I have made a few tests based on your code and can get away with more than a thousand particles at maximum framerate. MacOS, on the other hand, struggles with just a few!

@matt Does setBackupEnabled(false) have any effect on MacOS? And have I implemented it, and the swapping of the images, correctly?

#pragma once
#include <JuceHeader.h> 

class GSiAnimatedAboutScreen : public Component
{
public:
	static constexpr int max_num_particles = 1500;

    GSiAnimatedAboutScreen()
    {
        setOpaque(true);
    }

    void Show()
    {
        Update();
        toFront(true);
        setVisible(true);
    }

    void Hide()
    {
        Desktop::getInstance().getAnimator().fadeOut(this, 250);
    }

    void Update()
    {
        for (auto& particle : particles)
        {
            particle.x += particle.dx;
            particle.y += particle.dy;
			particle.size += particle.dsize;

            if (particle.y < -particle.size)
            {
                particle.reset(getWidth(), getHeight());
            }
        }

        repaint();
    }

private:
    Image frameA;
    Image frameB;
    bool swap = false;
    Image smokeParticleImage;

    void resized() override
    {
        frameA = Image(Image::PixelFormat::RGB, getWidth(), getHeight(), true);
        frameB = Image(Image::PixelFormat::RGB, getWidth(), getHeight(), true);
        frameA.setBackupEnabled(false);
        frameB.setBackupEnabled(false);

        particles.clear();
        for (int i = 0; i < max_num_particles; ++i)
        {
            SmokeParticle newParticle;
            newParticle.reset(getWidth(), getHeight());
            particles.add(newParticle);
        }
        
        smokeParticleImage = Image(Image::PixelFormat::ARGB, 400, 400, true);
        
        {
            Graphics g(smokeParticleImage);
            g.fillAll(Colours::transparentBlack);
            g.setColour(Colours::white.withAlpha(0.4f));
            g.fillEllipse(smokeParticleImage.getBounds().reduced(180).toFloat());
        }
        
        smokeParticleImage.getPixelData()->applyGaussianBlurEffect (30.0f);
    }
 
    struct SmokeParticle
    {
        float x, y;
        float dx, dy;
		float size, dsize;

        void reset(int width, int height)
        {
            juce::Random rnd;
            x = rnd.nextFloat() * width - 100.0f;
            y = height;
            dx = (rnd.nextFloat() - 0.5f) * 2.0f;
            dy = -1.0f - rnd.nextFloat() * 3.0f;
			size = 30.f + rnd.nextFloat() * 500.f;
			dsize = 0.1f + rnd.nextFloat() * 0.1f;
        }
    };

    juce::Array<SmokeParticle> particles;

    void paint(Graphics& g2) override
    {
        Graphics g (swap ? frameB : frameA);
        g.fillAll (Colours::black);
        g.setOpacity (0.92f);
        g.drawImageAt (swap ? frameA : frameB, 0, 0);

        for (const auto& particle : particles)
            g.drawImage (smokeParticleImage, { particle.x, particle.y, particle.size, particle.size });
        
        g2.drawImageAt (swap ? frameB : frameA, 0, 0);
        swap = ! swap;
    }

    JUCE_DECLARE_NON_COPYABLE_WITH_LEAK_DETECTOR(GSiAnimatedAboutScreen)
};
1 Like

This is a great optimization of the animation effect, but this program’s goal was to test the efficiency of the DropShadow class by creating and modifying as more copies of shadows during an animation.

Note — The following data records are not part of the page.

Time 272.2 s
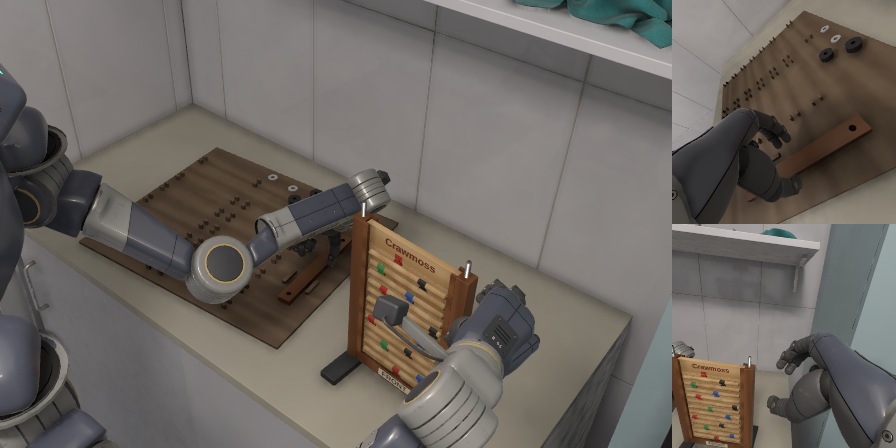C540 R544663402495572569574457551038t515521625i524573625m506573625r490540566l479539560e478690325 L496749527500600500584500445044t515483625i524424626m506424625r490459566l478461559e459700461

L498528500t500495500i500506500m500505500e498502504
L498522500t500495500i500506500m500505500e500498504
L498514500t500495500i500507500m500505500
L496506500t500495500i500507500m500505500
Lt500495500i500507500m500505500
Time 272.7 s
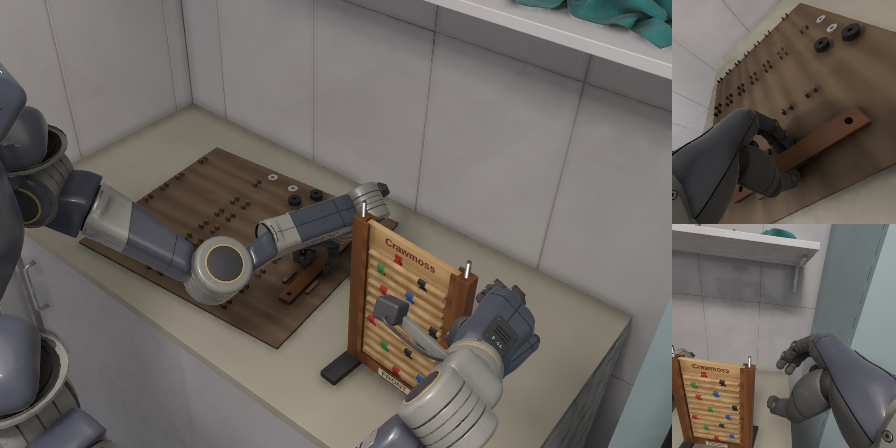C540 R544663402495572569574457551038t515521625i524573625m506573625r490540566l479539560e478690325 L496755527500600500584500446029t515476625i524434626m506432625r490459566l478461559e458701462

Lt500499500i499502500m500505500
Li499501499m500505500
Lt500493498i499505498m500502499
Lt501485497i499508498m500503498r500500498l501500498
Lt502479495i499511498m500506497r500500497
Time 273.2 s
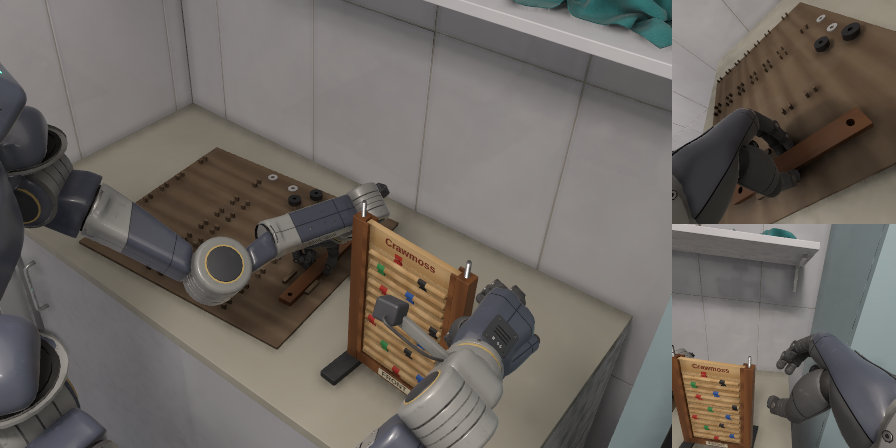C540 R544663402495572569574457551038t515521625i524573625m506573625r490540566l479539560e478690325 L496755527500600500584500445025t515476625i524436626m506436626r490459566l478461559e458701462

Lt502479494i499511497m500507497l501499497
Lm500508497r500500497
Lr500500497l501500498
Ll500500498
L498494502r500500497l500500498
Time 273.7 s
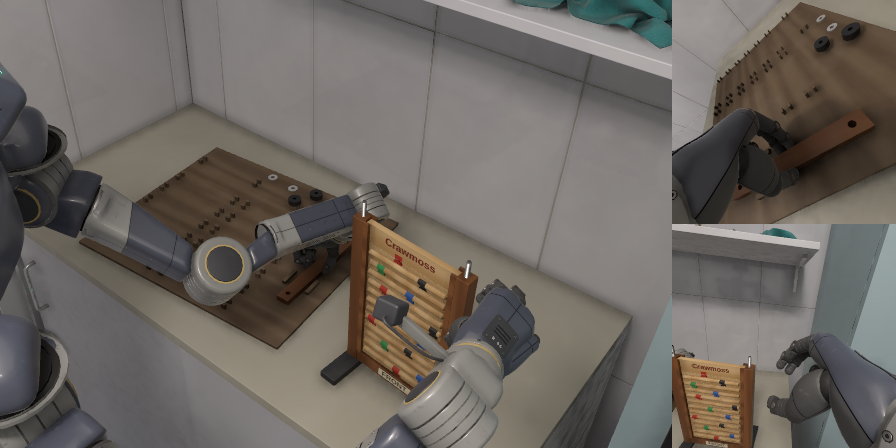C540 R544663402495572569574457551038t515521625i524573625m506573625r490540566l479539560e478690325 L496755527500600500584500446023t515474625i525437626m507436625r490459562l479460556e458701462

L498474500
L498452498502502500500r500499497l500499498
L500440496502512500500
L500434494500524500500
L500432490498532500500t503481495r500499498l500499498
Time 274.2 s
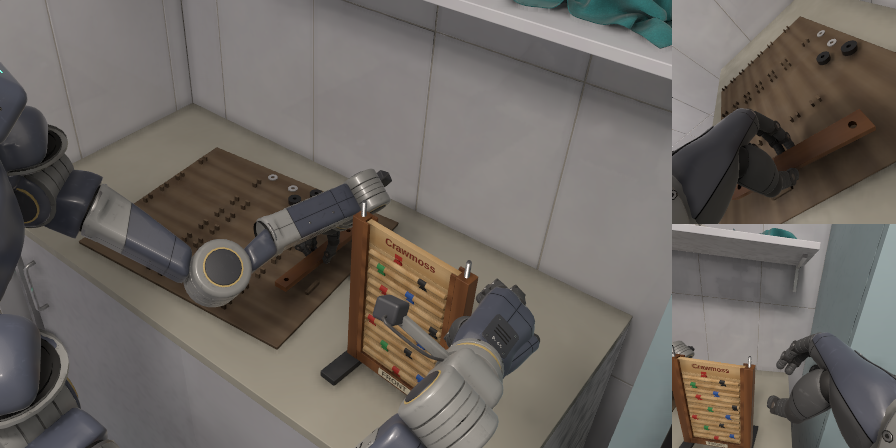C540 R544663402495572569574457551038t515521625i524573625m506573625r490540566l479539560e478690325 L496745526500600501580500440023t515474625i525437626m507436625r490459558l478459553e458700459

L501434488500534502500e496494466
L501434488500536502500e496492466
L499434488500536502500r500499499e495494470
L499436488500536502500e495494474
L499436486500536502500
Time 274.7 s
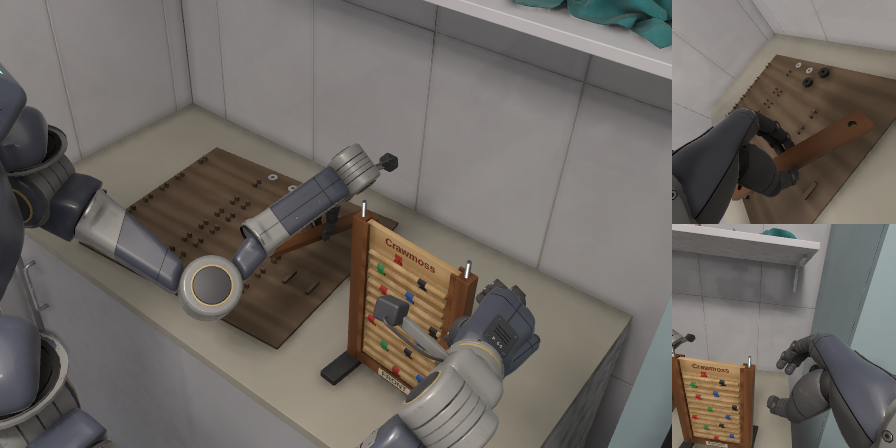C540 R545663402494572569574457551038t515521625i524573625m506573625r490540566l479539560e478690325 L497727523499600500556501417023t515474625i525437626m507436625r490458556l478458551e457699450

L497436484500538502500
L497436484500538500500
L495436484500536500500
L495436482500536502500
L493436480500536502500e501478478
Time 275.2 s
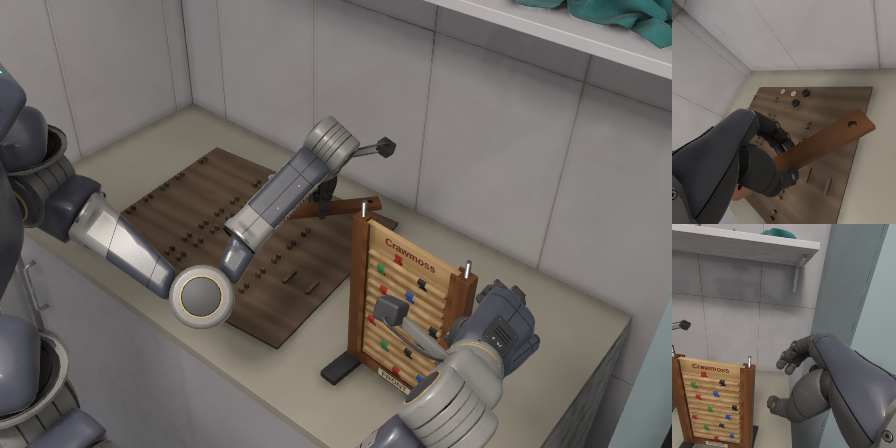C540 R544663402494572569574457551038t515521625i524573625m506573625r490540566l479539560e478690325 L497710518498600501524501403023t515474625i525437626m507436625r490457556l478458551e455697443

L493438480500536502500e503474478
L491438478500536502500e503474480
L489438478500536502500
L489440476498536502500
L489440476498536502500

In a real application, I may have a number of components (knobs, buttons, etc.) with shadows behind them that are repainted whenever needed, and if the DropShadow class is slow, the whole repaint is slow. This is what happened when I tried to recompile one of my existing projects with Juce8.

Btw, your use of the GaussianBurEffect for creating a shadow could be a good solution for a new class that creates shadows in a more efficient way. I will experiment more on this.

1 Like

It does not.

It looks OK, yeah. FWIW I’d probably drop the swap member, and call std::swap (imageA, imageB) to swap the buffers around. Because Image is just a pointer to an ImagePixelData instance that actually manages the image resources, swapping Images like this is quick (it’s not copying image contents).

1 Like

This should be a real improvement.

Always put scoping braces around a graphics object being used to paint an image; the actual painting happens when the graphics object goes out of scope.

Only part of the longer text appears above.